Chemical Imaging with STM

CaF₂ (Calcium Fluoride) on stepped silicon is an interesting system to study, because it opens the possibility of creating various nanostructures. The small size of these structures makes STM the primary analytical tool. The caveat, however, is that CaF₂ is an insulator, and thus it is surprising that any STM imaging is possible at all for this system.

Fig. 1 Schematic of chemically-selective tunneling into insulator films, using CaF₂ on Si(111) as example.
Left: Stabilizing the tip at a sample bias that allows tunneling of electrons from the tip into the conduction band minimum (CBM) of the insulator.
Right: Acquiring a current image at a bias where electrons from the tip enter the gap of the insulator.
Bands with empty states are outlined with red, filled states—blue and shaded gray. Dashed line marks E_F.

Scanning Tunneling Microscopy (STM) imaging seems to be hardly possible for insulating surfaces, since the tunneling current will be very efficiently attenuated inside the insulating film. The only way to avoid this exponential dampening of the tunneling current is to inject electrons into the conduction band of the insulator, where they should be able to propagate. A typical insulator has an optical forbidden energy gap of about 10 eV and such extreme bias voltages are not practical for STM.

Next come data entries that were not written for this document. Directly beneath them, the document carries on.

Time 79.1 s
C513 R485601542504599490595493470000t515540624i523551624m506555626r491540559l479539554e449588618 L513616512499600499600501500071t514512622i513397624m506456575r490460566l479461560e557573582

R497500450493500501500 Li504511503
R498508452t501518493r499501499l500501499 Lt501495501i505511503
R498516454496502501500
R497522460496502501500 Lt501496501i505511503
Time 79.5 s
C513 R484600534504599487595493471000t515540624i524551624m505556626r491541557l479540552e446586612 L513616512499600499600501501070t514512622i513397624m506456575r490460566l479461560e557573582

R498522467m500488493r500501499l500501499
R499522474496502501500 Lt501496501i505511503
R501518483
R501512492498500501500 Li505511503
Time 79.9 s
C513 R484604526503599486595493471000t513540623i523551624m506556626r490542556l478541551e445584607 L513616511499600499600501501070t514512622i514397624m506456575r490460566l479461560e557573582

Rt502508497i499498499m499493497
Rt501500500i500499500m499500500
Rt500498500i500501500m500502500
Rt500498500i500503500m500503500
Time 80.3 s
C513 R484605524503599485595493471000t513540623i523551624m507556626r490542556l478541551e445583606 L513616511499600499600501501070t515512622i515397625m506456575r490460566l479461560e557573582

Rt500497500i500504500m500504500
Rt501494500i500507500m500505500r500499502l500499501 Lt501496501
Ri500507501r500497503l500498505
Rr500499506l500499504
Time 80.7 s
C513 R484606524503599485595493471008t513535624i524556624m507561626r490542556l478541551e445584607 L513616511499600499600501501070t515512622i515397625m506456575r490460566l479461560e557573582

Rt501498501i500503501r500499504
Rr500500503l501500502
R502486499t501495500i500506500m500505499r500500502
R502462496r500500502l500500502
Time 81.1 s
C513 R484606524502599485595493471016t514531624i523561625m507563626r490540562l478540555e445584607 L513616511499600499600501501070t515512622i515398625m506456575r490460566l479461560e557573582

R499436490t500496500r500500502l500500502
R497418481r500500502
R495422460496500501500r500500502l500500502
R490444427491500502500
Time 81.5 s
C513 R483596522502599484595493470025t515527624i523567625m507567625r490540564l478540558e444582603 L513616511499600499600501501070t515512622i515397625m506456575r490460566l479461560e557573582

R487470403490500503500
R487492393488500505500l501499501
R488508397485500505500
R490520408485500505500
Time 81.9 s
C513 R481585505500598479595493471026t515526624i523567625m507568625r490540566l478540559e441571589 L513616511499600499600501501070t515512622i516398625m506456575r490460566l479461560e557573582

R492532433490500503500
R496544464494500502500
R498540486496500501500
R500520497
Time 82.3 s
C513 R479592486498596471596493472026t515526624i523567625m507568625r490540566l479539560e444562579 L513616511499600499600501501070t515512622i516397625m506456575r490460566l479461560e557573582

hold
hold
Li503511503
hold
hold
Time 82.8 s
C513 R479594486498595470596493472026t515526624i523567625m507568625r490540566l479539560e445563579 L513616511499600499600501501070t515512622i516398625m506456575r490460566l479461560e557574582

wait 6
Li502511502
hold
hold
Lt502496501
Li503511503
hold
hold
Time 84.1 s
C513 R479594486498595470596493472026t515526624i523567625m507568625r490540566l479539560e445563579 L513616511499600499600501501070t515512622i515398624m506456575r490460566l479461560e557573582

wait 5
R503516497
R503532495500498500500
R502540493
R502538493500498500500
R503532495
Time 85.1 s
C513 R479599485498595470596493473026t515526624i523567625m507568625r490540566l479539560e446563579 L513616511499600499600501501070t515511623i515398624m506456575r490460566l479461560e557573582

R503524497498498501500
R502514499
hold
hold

Fortunately, for an insulator film grown on a semiconductor substrate, the energy difference between the conduction band minimum (CBM) and the Fermi energy (E_F) can be smaller than the gap because of the band alignment. Fig. 1 (left) illustrates this phenomenon for the case of CaF₂ film on Si(111) substrate. The Fermi level of the system is pinned near the top of the Si valence band. The top of the valence band of bulk-like CaF₂ is placed at 8.5 eV below E_F. Therefore, even though the band gap of CaF₂ is 12 eV, the CBM should be only about 3.5 eV above E_F. So STM imaging is in fact possible for positive sample biases of 3.5 eV and above^4,5. Attempts to stabilize the tunneling current at a bias voltage below the CBM causes the tip to approach the underlying Si and to pick up insulating CaF₂ debris or crash-land on the sample.

The method described above indeed works as can be seen from the presented images. The one on the left is a 100×80 nm² topography image taken with 3.8 V bias (CaF₂ appears bright, Si—dark), the right image taken with +2 V bias exhibits the reverse chemical contrast (i.e. CaF₂ appears dark, Si—bright).